IOWA CITY, Iowa (KWWL) — As the winter snow and ice continues, more and more people are finding themselves in the emergency room because of it.
The late winter hitting eastern Iowa almost feels like a broken record. People keep digging their homes out of snow, just to get buried again.
“It’s just been a lot of snow. I feel like every time the snow melts it comes back. It’s a lot of shoveling over and over again,” one Iowa City man said as he shoveled his sidewalk.
Another round of snow means another round of shoveling. Many were out clearing driveways and sidewalks today. How would you describe this winter? pic.twitter.com/0B1h5h0KhN
— KWWL (@KWWL) February 13, 2019
But that broken record sounds much better than the broken bones the emergency room at the University of Iowa Hospitals and Clinics has been seeing. It reports it has been extra busy this last month, more specifically the last week.
“There’s been a significant impact on the patient population,” Dr. Azeem Ahmed said. “Every winter we have seasonal falls and accidents, etc. but this year has been particularly harsh.”
Dr. Ahmed, a clinical professor of emergency medicine, said they’re easily seeing 15-20 more patients a day due to weather-related injuries.
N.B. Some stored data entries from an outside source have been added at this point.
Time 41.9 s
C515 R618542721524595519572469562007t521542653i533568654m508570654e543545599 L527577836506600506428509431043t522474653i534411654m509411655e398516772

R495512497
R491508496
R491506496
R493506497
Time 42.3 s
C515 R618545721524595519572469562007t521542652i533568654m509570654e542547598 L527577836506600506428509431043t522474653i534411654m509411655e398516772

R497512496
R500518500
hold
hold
“It may have been a car accident, or a fall or some medical condition that has been worsened by the winter condition,” Dr. Ahmed said.
More than 130 people made a trip to the UIHC ER last week after falling, Dr. Ahmed said.
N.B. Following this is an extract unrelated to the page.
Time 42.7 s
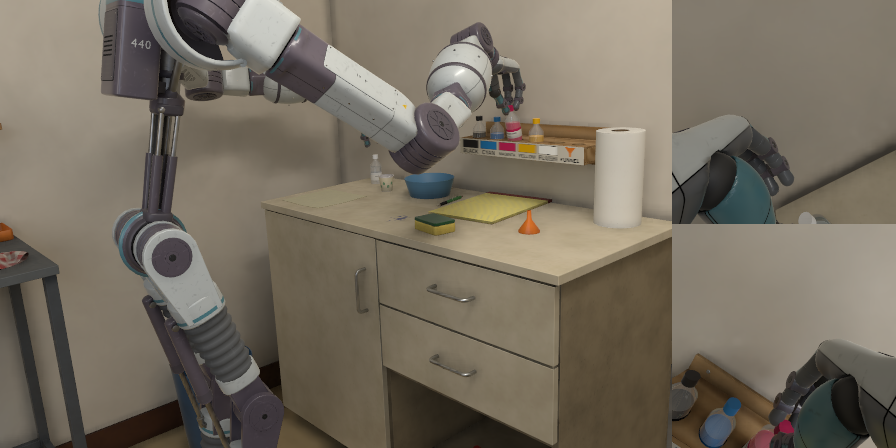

The UI hospital emergency room is seeing quite an uptick in patients from weather-related accidents. In the last week they’ve treated 132 falling accidents alone. Winter isn’t over yet — Be careful out there! pic.twitter.com/1FGxrJIREQ
— Jalyn Souchek (@JalynSouchekTV) February 12, 2019
“With falls, we’ve seen people that have had broken legs, broken arms. We’ve had patients that had suffered from pretty significant head injuries,” he said.
For some, this winter may seem never-ending. Dr. Ahmed said that could be a reason why they’re seeing more people with injuries.
“I also feel like people are getting stir crazy or cabin fever,” he said. “They’re taking risks they normally wouldn’t. So people that have been cooped up in their homes for several days are willing to take more chances.”
Temperatures this week are a lot warmer now so Dr. Ahmed said frostbite really isn’t much of a concern anymore.
Dr. Ahmed said prevention is key. Stay home or find alternative means to stay off the roads, if possible. Otherwise, he said to drive slow and provide plenty of space between other cars.
He also added to take notice of where you’re walking and be aware of the ground conditions and to wear shoes that are worthy of winter weather.